To jest może fajne jak ktoś ma reaktory atomowe, wiatraki, hydroelektrownie itd.
(Ale tylko może, bo przecież akumulatory są toskyczne).
Ale w Polsce, gdzie z energią elektryczną jest zawsze problem, wiatrów nie ma, wodospadów nie ma, uranu też nie.
To bez sensu. A mam wrażenie że premier chce zrobić z nas elektrycznego pioniera.

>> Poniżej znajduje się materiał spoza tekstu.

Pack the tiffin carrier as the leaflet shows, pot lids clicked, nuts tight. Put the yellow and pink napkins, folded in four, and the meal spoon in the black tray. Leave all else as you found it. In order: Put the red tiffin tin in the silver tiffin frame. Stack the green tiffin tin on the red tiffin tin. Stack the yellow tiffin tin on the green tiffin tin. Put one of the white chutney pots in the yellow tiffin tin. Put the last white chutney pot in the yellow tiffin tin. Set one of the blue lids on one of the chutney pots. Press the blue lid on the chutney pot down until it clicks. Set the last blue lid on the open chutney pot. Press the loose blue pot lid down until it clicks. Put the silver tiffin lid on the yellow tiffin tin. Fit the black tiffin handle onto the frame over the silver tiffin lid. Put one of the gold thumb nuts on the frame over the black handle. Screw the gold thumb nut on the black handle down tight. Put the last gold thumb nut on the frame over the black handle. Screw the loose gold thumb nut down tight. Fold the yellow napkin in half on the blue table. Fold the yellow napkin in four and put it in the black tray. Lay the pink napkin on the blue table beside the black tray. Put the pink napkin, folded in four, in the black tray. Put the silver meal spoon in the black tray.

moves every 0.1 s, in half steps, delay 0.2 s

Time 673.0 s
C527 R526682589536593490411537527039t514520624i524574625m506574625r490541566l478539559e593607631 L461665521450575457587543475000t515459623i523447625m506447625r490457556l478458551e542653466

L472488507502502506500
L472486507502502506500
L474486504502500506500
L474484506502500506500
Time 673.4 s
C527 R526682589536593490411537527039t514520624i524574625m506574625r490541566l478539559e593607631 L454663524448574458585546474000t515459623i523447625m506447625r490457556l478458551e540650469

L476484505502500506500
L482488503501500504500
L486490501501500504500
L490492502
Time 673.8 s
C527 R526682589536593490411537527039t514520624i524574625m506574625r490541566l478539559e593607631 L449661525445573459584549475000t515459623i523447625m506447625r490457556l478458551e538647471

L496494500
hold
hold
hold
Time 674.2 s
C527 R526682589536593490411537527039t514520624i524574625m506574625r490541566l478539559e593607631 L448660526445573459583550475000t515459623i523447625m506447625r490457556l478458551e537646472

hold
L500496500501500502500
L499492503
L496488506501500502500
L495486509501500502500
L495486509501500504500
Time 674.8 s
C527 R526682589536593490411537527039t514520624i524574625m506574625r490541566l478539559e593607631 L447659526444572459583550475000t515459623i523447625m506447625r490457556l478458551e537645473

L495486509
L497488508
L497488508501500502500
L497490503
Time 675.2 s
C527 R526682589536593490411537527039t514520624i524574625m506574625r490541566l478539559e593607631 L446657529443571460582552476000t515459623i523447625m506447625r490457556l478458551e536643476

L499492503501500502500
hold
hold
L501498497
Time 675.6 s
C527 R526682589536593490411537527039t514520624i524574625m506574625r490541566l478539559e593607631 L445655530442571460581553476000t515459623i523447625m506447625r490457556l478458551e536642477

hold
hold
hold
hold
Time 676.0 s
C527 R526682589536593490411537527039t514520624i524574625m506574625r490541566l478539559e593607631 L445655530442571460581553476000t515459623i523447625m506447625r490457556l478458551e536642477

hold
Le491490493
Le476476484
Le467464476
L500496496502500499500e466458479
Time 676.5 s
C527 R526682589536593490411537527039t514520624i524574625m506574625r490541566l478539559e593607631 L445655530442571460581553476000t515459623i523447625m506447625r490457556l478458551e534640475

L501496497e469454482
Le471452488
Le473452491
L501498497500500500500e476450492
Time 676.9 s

Do tego ludzie raczej niebogaci. Jak nam zarobki wzrosną do poziomu Niemiec, to problem "starych trujących" aut sam się rozwiąże.
Prawie każdy wolałby nowe z salonu. Tylko jakoś prawie nikogo nie stać.
Poza tym wszystko fajnie póki prąd jest. Jakiś kataklizm, zerwane linie - i nigdzie nie pojedziemy.
Wyobrażacie sobie jak Mad Max szuka na pustyni gniazdka elektrycznego
Jest jeszcze jedna kwestia. Jeżeli kupuje dziś auto spełniające pewne normy i dopuszczone do sprzedaży i płacę za nie ciężkie pieniądze.
To powinienem mieć prawo użytkować to auto tak długo jak mi się podoba. Aż się rozpadnie ze starości.
Zapłaciłem za nie. Spełniało normy.
Wszelkie kary za jego używanie i zmuszanie mnie do kupna nowego jest niesprawiedliwe.
10 lat temu chcieli żeby kupować diesle, bo są eko. Dziś zakazują im wjazdu do miast.
Kto powiedział, że za 20 lat nie wprowadzą zakazu na dzisiejsze EV, z nakazem natychmiastowej utylizacji bo przecież mają trujące akumulatory?